We've just upgraded to v8.12 from v7.15. Love the new anti-spam functionality, but see a major benefit in being able to update the statistics in the word lists. I'm trying to work out the best way of handling this as it would appear short of adding a word manually, you have to have the email in a folder.
It sounds like you're trying to break statistics further than they have already been broken. :)
Bayesian filtering is based on statistics, with one major deviation (it makes one incorrect assumption, that makes that statistics invalid, but still useful). However, if you say "The word 'evil' should indicate spam 98% of the time instead of 68% of the time", you're wrong -- if it's 68%, it's 68%. Changing it to a made-up value (98%) will cause the statistics to deviate further from what they should be.

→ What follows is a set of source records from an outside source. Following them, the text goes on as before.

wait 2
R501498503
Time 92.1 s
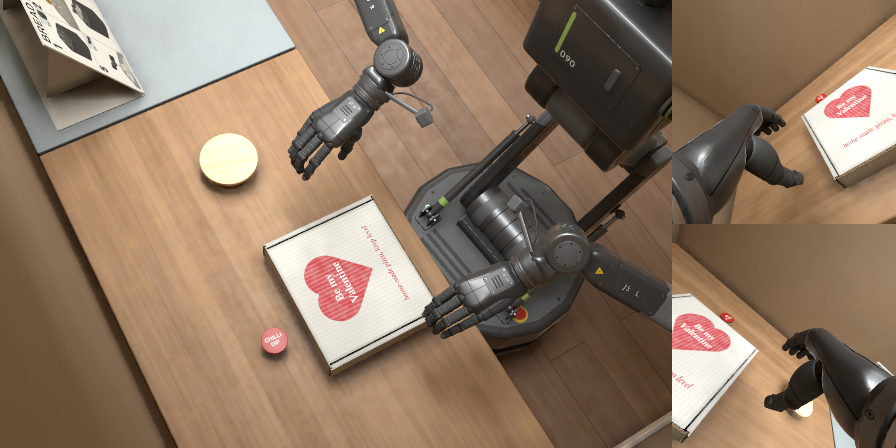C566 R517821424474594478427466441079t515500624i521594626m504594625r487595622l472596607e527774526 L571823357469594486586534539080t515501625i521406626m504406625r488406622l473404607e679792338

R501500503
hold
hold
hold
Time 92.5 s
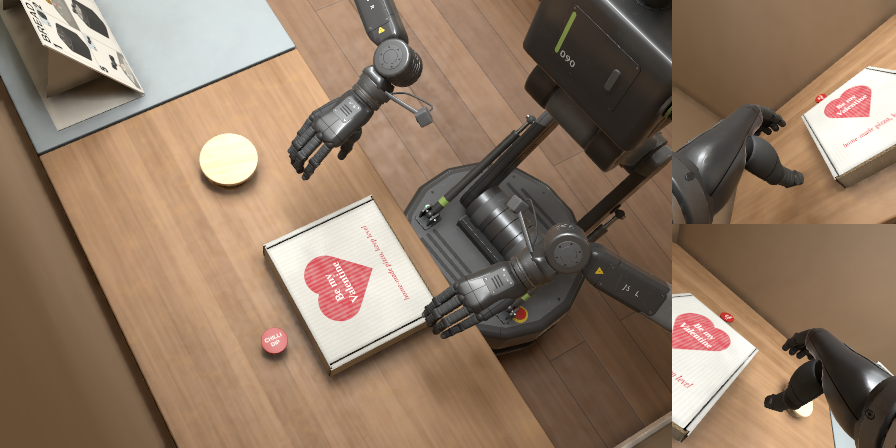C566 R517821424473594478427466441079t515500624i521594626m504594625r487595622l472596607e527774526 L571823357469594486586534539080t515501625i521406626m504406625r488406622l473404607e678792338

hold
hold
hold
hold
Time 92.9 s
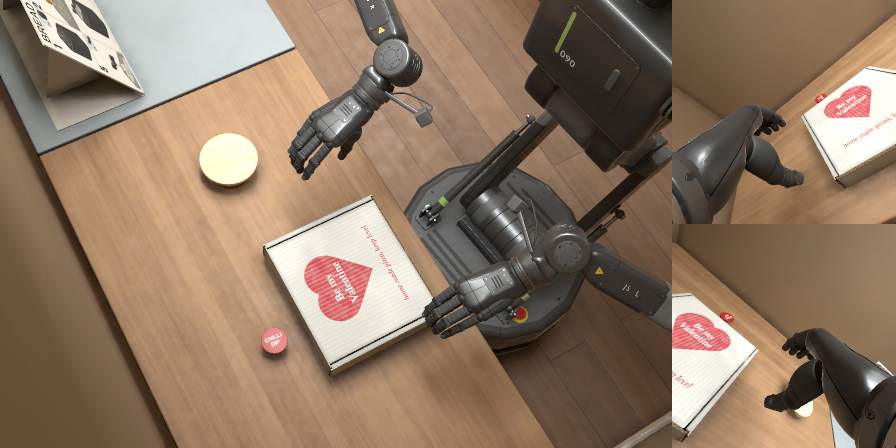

If you've ever see a 100% chance of spam (or 1.000, depending on how it is written), you've seen the statistical flaw in Bayesian filtering. it's impossible to have 100% or 0% chance of spam. Making up your own values just makes the calculations less accurate.
It also leads me on to how the statistical analysis learns. What logic does it use to class a word as spam? If it sees the word "tree" for the first time the default is that it only has a 40% chance of being spam.

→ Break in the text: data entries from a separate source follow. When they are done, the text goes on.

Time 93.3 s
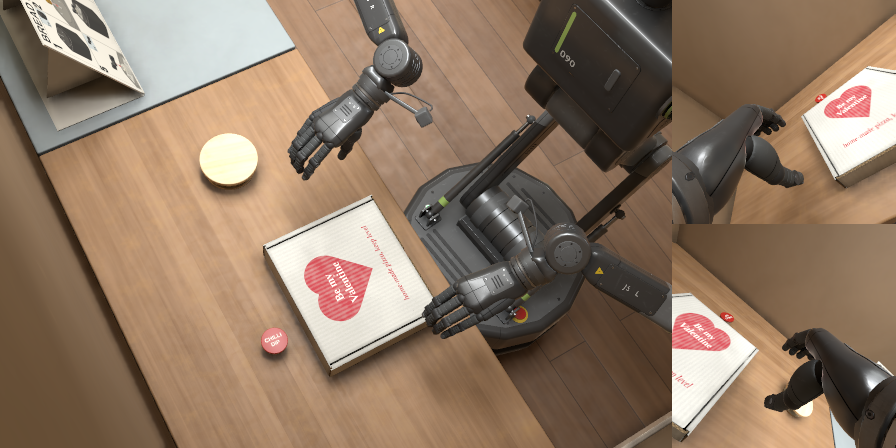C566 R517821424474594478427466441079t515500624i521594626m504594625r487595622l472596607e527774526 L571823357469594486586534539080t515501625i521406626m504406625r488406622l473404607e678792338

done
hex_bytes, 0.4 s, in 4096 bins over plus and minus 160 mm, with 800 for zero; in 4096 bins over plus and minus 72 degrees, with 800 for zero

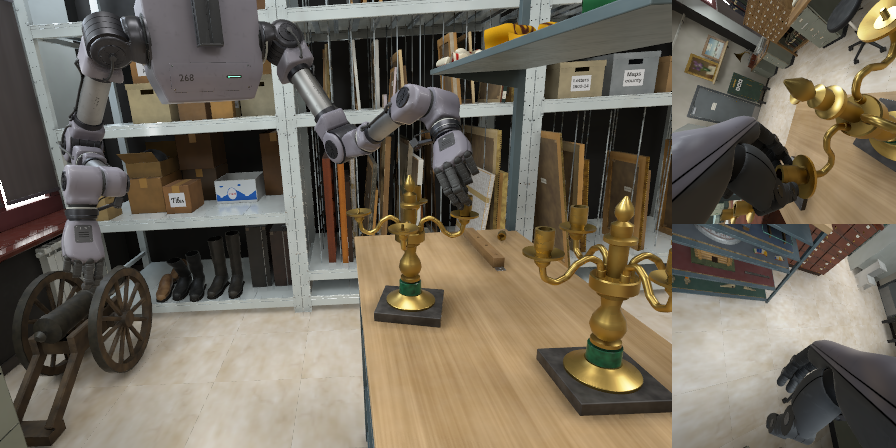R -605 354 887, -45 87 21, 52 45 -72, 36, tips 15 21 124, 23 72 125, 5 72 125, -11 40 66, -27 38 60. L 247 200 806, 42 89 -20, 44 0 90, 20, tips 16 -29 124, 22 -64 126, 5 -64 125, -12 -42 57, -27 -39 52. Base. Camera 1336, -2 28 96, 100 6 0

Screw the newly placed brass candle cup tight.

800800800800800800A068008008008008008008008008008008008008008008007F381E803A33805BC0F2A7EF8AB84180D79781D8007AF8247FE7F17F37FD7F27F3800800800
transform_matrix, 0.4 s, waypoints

That's the flaw of Bayesian filtering (and why it is correctly referred to as "naive Bayesian filtering") -- it isn't a 40% chance of spam. If you've seen something occur just once, it's impossible to make any valid statistical assumptions about it.
What happens if its then used in lots of spam, but the statistical analysis doesn't work it out (although say a DNS BL does) to change the rating of that word?
It should. If the engine is trained properly, when new spam comes in, the engine's database will get updated. If it gets 1,000 spams submitted and 30 have the word tree in them, and 1,000 legitimate E-mails of which 0 have the word tree in them, it will update the database so that the word tree is very likely to indicate that the E-mail is spam.
Of course, a naive Bayesian filtering system must be trained for each and every user (with *both* spam *and* legitimate E-mail) in order for it to be as effective as it was designed to be. That's one of the major drawbacks of naive Bayesian filtering on a mailserver.